Let’s think about three primary ways that an insured might contact you. They may call, email, or text you. When you first met your customers, you gave them a card that had your office number, your cell number, your email (and probably a fax number, too.) You told them to reach out any time they had a question or whenever they needed anything. You remember that conversation, don’t you? Since you actually wrote the policies and cashed the checks, they’ve kind of fallen off your radar.
They call, and you think, “I’ll call them this afternoon, after I pitch this other customer.” You never call. They email their specific question to you and you figure that you’ll have to do some research to properly answer their question, or you think to yourself, “Ugh. Them again. I’ll get to them later.” You never email. Worse, you email them back and tell them that the next time you’re over their way, you’ll stop in and say hi, knowing that you don’t plan to be over that way until February 30th.
Let the carrier just send the renewal out.
You write several different businesses and all of them will get a renewal policy either in the mail, or by email from the carrier. You also know that the renewal bill will be included with that renewal policy so there’s nothing for you to do, right? I mean, there aren’t any changes to the policy. At least, no significant changes. The premium isn’t going up that much.
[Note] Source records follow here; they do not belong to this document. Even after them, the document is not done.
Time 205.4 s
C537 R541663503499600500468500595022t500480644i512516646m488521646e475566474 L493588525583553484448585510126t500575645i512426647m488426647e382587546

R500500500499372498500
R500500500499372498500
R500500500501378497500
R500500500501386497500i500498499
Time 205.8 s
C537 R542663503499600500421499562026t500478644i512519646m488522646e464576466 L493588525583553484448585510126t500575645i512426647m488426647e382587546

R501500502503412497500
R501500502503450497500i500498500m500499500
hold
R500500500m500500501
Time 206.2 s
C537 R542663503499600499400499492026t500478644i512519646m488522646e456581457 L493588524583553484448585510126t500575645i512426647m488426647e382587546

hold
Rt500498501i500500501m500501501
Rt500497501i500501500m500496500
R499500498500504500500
Meanwhile, your insured, who is calling because their premium did go up and they still don’t understand this sixty-page insurance policy, is waiting for your return call. The way you see it, you did the hard work in getting the policy written all those years ago. They should remember all the stuff you told them, right? I mean it’s not that hard after all. It only took you four tries to pass the licensing exam.
Assume that they’re not shopping because it’s a niche market.
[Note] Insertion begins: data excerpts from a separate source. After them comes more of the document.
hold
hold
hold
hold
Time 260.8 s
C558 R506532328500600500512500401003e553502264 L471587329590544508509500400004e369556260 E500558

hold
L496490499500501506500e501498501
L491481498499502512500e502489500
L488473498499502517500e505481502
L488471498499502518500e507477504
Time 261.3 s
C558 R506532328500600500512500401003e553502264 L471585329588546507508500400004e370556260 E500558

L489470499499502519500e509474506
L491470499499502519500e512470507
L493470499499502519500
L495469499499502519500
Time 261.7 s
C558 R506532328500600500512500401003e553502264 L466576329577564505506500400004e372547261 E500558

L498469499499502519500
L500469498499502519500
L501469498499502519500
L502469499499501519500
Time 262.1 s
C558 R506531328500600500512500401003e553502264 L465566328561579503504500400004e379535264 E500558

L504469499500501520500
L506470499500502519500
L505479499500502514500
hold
There are only so many carriers that write policies that’ll fit your customer. So there’s almost no way that they are shopping their insurance policies, right? We all know that niche markets all have similar policies. The prices aren’t that different and since there aren’t any appreciable differences, there’s no way they’re shopping.
If this is you, you’re doing it all wrong. All of it. You’re bad at this and should probably find something a little more suited to your skills.
You need to understand that your insured relies on you to help them. They don’t know what is at risk in their business. They don’t have time to read the policy. They assume that since you sold them the policy, everything will be handled and there’s coverage for their business, even if they started the year as a CPA and ended it as a fireworks manufacturer.
You need to be proactive. You need to answer phone calls, emails, and texts. You need to have a conversation about renewals before they get mailed out. You need to be able to explain differences in price, even small ones. You need to ask if they need someone to talk through the policy. Better yet, you need to help them to understand what important risks are covered and what important (or expensive) risks aren’t covered. And why.
If you’ve gotten all the way through this post and you’re actually not doing it wrong, thank you! As an insurance professional, and an insurance consumer (I’m not just an insurance educator, I’m also a client…), I personally thank you. Now, if you know someone that is doing it wrong, please restrain the urge to send them a link to this post. All you’ll do is end your friendship. However, if you’re brave (and a little sure of yourself) you could send a link to this post to your customers and ask them how you’re doing.